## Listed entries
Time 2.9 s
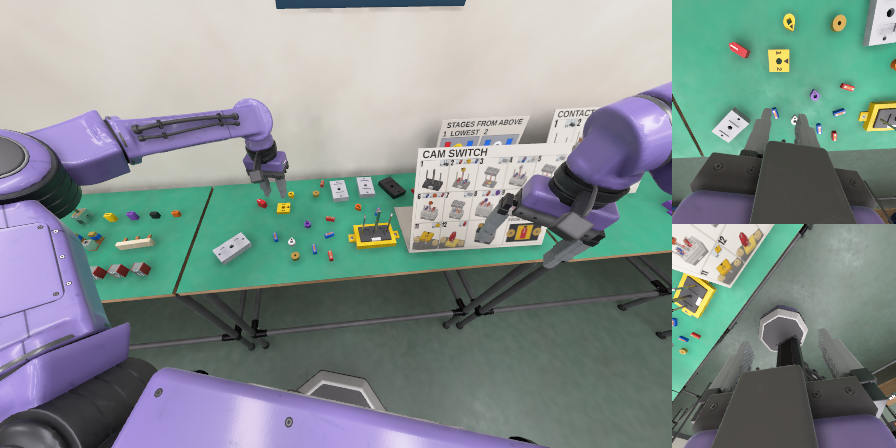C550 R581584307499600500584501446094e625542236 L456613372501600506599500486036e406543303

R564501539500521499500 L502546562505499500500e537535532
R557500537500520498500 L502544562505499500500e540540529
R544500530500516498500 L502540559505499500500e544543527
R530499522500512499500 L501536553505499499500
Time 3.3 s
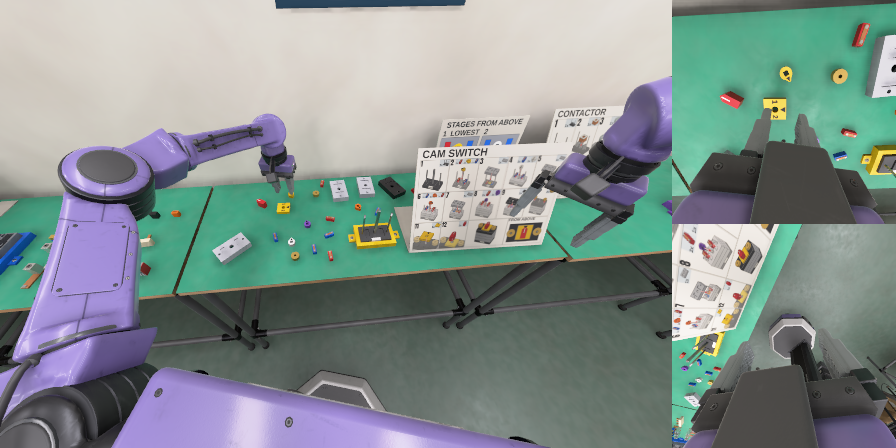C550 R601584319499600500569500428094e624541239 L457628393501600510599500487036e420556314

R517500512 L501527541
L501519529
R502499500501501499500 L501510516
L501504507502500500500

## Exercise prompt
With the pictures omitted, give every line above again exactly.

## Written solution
Time 2.9 s
C550 R581584307499600500584501446094e625542236 L456613372501600506599500486036e406543303

R564501539500521499500 L502546562505499500500e537535532
R557500537500520498500 L502544562505499500500e540540529
R544500530500516498500 L502540559505499500500e544543527
R530499522500512499500 L501536553505499499500
Time 3.3 s
C550 R601584319499600500569500428094e624541239 L457628393501600510599500487036e420556314

R517500512 L501527541
L501519529
R502499500501501499500 L501510516
L501504507502500500500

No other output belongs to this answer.